Maybe what made Bradley Cooper and Lady Gaga’s performance of “Shallow” so stunning at the Oscars is also what spoiled A Star Is Born’s Best Picture chances: It treated the dinged-up tropes of romance for romance’s sake as something that can still feel new, which is like treating the greeting-card aisle at CVS as the place for the next great American novel. Taking on a third remake of a story that feels more ancient than even the 1937 original, Cooper’s film insisted that intensity, great camerawork, and two perfectly mismatched leads could restore substance to mush. Which is to say, he relied on aesthetic, or on matters of taste. If many viewers drank it up, inevitably some would spit it out.
The same could be said for Sunday’s supernaturally intimate rendition of “Shallow,” the building-then-boiling duet that would later win Best Original Song. The first brilliant thing that Cooper and Gaga did was break with the loud, fake-y, predictable rhythm of awards shows: After one acceptance speech ended, the guitar-picking began, without so much as a canned joke of a celebrity introduction. Cameras placed viewers at the back of the stage; the curtain lifted; crew members pushed a piano into place. Welding-hot lights from the stands of the theater, seen from a singer’s vantage, evoked the final scene of A Star Is Born. A slow-floating lens searched as if it were God’s eye, or a director’s. The TV gala, it seemed, had ended. A movie was beginning.
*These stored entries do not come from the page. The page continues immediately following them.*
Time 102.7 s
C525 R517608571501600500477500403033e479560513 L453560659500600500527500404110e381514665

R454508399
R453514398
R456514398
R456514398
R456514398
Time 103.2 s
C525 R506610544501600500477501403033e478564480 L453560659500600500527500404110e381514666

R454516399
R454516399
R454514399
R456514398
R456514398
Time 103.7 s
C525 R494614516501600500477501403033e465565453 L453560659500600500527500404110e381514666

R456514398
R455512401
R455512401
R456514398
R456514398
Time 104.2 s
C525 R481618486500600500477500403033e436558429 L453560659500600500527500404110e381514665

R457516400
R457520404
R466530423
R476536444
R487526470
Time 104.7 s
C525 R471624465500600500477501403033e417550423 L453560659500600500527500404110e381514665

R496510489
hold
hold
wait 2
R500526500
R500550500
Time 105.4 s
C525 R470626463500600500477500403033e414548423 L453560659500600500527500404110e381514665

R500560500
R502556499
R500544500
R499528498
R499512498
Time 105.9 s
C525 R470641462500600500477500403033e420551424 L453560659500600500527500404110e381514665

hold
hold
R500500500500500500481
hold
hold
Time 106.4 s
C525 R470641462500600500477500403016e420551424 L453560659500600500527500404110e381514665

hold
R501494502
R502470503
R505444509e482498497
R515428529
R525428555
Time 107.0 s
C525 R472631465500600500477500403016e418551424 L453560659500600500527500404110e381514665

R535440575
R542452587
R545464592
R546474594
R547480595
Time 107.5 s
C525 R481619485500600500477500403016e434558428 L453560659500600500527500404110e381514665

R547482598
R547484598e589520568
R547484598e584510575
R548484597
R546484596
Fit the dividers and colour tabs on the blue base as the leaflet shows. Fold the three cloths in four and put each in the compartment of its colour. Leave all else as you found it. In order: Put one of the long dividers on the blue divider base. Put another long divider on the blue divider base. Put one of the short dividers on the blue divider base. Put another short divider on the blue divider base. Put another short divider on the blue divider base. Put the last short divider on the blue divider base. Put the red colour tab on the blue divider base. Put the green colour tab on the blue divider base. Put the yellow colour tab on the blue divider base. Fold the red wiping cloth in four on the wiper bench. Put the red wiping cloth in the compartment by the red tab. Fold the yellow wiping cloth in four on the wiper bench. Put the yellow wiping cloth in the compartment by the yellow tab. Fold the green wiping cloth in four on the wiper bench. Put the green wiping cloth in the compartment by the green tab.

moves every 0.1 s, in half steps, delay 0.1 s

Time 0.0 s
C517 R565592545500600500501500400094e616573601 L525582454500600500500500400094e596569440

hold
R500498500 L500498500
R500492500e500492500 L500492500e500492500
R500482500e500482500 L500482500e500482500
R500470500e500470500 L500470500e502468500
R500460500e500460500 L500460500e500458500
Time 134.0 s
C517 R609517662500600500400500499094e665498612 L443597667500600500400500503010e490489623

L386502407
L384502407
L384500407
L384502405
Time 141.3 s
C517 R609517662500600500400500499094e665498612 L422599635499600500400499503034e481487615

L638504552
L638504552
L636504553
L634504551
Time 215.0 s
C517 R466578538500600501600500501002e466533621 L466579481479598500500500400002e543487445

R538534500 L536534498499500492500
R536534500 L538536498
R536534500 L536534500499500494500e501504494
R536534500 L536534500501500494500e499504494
And then Gaga and Cooper got up.
As in, they got out of their seats in the front row where they’d been sitting all night. It was such a simple thing, and so shocking. Naturally, the point of the Oscars is the audience itself, with each member a potential trove of speeches, GIFs, and gossip. Cooper and Gaga provided such treats in generous quantities over the awards season, with months of mutual-admiration spectacles on red carpets fueling speculation—fan fiction, really—of an affair. Last week, Gaga’s engagement to Christian Carino ended, intensifying the heavy breathing among observers. On Sunday, Cooper’s longtime partner, Irina Shayk, sat between him and Gaga in the front row: a theoretically un-extraordinary move that landed like a dramatic twist in the narrative.
All the tabloid baggage of previous months accompanied Gaga and Cooper as they linked hands across Shayk and then ferried from seat to stage, from spectator to performer, from celebrity to artist in action. Actors and pop stars traffic in fantasy, but rarely has the alchemy by which real people morph into fiction been toyed with so powerfully. The two of them—Stefani and Bradley the humans, or A Star Is Born’s Ally and Jackson?—walked up and took positions by the piano, facing each other. They wouldn’t directly regard the cameras at any point, and they’d leave unacknowledged the sea of glitterati perpendicular to them—and in the background on TV—until the end. Each viewer was an intruder.
Neither Gaga nor Cooper won Oscars for acting on Sunday, but they absolutely did the most acting of anyone at the ceremony. Cooper’s singing voice is less an instrument than a character, one that’s unsteady yet handsome, Jackson Maine writ small. His greater power, on Sunday, was in his mannerisms. As “Shallow” reached its full froth, he bolted up and moved the mic stand aside almost violently. But then he sat beside Gaga and nuzzled her with a kind of equine gentleness. In her fluttering lashes and curt finger stabs, Gaga meanwhile conveyed tamped-down, love-struck panic, as if feeling and professionalism were in a duel. The fabulous feral rage that marked her Grammys take on “Shallow” was hidden in this fancier venue, but definitely not forgotten.
Indeed, the contrast between her growling in a jeweled body suit earlier this month and playing piano in Audrey Hepburn’s jewels on Sunday might seem contradictory. But both the Grammys and Oscars versions of “Shallow” bear Gaga’s great hallmarks. They force a reaction. They interrupt the flow. They imagine what would happen if people were allowed to act as intensely as they inwardly feel. But they also suggest that someone can act—as in perform—so well that what they really feel is incidental. At the very end, in yet another seizingly effective micro-moment, Cooper, centimeters from Gaga’s face, opened his eyes and finally looked out at the audience. What was in his head? As with Gaga’s death glare at the Grammys, only he can really answer that. The dream of a great romance, though, is that total understanding can be achieved between lovers, and by their voyeurs.